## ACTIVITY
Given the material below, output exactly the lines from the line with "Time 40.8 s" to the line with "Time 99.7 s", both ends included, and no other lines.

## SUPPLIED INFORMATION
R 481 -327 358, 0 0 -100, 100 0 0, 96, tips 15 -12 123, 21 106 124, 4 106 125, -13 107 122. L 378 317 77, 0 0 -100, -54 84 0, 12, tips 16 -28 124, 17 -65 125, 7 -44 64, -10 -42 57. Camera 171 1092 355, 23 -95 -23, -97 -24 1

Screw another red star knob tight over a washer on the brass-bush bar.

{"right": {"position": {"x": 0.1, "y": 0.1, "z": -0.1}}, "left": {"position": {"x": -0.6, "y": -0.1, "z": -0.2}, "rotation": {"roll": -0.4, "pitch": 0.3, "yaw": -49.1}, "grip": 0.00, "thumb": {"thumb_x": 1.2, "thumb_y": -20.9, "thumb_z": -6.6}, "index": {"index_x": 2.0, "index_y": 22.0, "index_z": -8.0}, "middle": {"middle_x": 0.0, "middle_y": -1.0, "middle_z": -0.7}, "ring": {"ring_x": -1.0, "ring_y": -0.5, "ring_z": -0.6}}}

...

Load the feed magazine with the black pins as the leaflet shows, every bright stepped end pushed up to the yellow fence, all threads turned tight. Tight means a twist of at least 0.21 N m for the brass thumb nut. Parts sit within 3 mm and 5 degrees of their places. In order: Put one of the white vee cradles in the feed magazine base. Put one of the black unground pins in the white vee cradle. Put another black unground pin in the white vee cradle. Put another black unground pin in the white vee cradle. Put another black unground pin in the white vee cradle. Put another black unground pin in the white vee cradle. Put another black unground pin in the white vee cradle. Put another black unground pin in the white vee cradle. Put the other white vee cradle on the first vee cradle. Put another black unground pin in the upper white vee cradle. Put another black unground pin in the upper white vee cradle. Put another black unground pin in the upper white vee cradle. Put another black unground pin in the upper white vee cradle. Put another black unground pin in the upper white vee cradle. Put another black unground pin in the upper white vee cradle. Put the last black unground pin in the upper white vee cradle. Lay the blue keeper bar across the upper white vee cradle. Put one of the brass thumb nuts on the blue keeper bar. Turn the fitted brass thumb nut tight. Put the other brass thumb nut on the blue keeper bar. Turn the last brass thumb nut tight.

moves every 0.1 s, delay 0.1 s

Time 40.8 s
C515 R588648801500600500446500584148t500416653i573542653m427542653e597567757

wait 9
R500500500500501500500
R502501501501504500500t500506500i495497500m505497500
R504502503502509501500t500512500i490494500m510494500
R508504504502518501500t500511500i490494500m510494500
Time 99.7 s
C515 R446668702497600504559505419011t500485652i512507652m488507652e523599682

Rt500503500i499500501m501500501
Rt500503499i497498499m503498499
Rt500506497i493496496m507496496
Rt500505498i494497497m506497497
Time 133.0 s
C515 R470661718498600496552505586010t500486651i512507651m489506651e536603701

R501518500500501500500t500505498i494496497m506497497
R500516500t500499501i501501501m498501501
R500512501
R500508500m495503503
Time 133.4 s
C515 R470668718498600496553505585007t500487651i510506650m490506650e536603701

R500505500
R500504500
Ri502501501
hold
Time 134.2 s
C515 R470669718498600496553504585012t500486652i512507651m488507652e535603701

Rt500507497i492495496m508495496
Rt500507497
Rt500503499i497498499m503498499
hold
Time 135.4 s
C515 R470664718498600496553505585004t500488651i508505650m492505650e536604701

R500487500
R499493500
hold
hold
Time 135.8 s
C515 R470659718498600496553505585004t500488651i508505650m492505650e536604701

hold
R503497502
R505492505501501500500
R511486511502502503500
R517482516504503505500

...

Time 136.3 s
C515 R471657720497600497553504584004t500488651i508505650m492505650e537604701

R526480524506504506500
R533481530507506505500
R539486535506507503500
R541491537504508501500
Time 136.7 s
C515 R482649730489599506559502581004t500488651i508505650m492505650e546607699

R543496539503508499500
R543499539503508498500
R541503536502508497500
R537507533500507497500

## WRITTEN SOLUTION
Time 40.8 s
C515 R588648801500600500446500584148t500416653i573542653m427542653e597567757

wait 9
R500500500500501500500
R502501501501504500500t500506500i495497500m505497500
R504502503502509501500t500512500i490494500m510494500
R508504504502518501500t500511500i490494500m510494500
Time 99.7 s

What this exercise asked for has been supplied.